Stomata are usually described as Ranunculaceous, Cruciferous, Rubiaceous and Labiatous or Caryophyllaceous (Vesque, 1889) but it does not literally mean that these types are confined to respective families only rather identical types also occur in very distantly related families.
Therefore, Metcalfe and Chalk (1950) proposed the terms anomocytic, anisocytic, paracytic and diacytic instead of Ranunculaceous, Cruciferous, Rubiaceous and Labiatous or Caryophyllaceous respectively. Usually a particular stomatal type characterises a taxonomic group. But in case of Anopyxis, the same leaf bears paracytic, anisocytic and anomocytic stomatal complexes.

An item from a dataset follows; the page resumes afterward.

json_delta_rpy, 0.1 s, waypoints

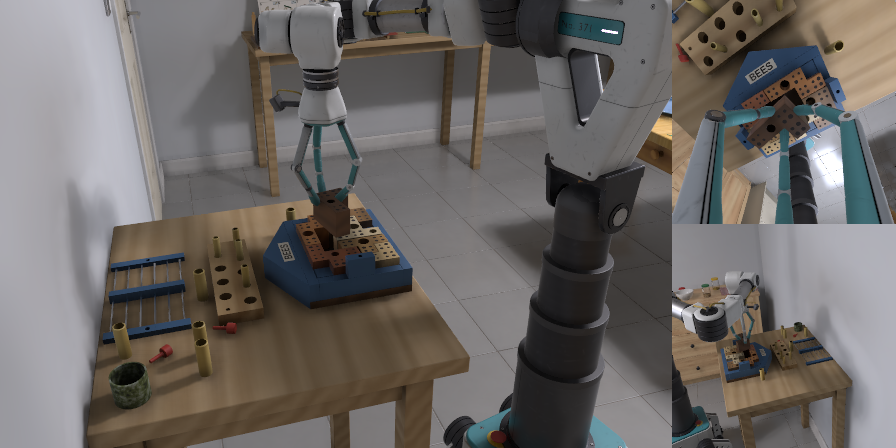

Essay # 7. Functions of Stomata:
Stomata are the gateway through which gaseous exchange takes place between the plants’ interior and the atmosphere. When the stomata remain open CO2 and O2 are exchanged with the atmosphere and at the same time water is lost in the form of vapour from internal tissues of the leaf called transpiration.
Carbon dioxide is required during photosynthesis and oxygen is required for respiration. If the photosynthetic by-product oxygen concentration becomes greater than atmosphere it diffuses out from the stomatal cavity to the atmosphere through the stomata.
Pathogens may infect the foliage through stomata. The stomata are very much sensitive to environmental changes. The stomatal size and frequency are reduced in dry and polluted air and these changes can be criteria for determining air pollution. Thus stomatal characterisctics of certain fern taxa can be used as biomonitors of air-pollution.
Salt glands store salts which may be exuded by guttation flow. These glands play an important role in the regulation of mineral contents of plants. They occur in the epidermis of several angiospermic families like Plumbaginaceae, Tamariaceae, Acanthaceae, Chenopodiaceae, Primulaceae, and Gramineae etc. They predominantly occur in mangrove plants (e.g., Avicennia, Aegiceras etc.).
In contrast to epithem hydathodes these glands have no direct connection with the vascular elements and do not possess water pores. Salt glands may be two-celled (e.g., Spartina) or many-celled (e.g., Acanthus, Aegiceras etc.). In Artiplex the salt glands have unicellular or multicellular hairs with head bladder cell.
Function of Epidermis:
1. The thickly cuticularised epidermis gives protection to the inner tissues from different external forces and gives resistance to insect and pathogen attack.
2. Thick cuticle prevents plants from desiccation.
3. The specialised bulliform cells of the epidermis help in water storage, unrolling of developing leaves and the opening and closing movements of mature leaves.
4. Velamen of orchid root and epiblema with root hairs help in absorption.
5. The epidermis, in some cases, store water and unwanted materials (salt glands) and food.
6. The wax deposition, suberisation, cutinisation etc. are the processes of secretion done by the epidermis.
7. The epidermal cells perform the function of perception of external stimuli and respond accordingly.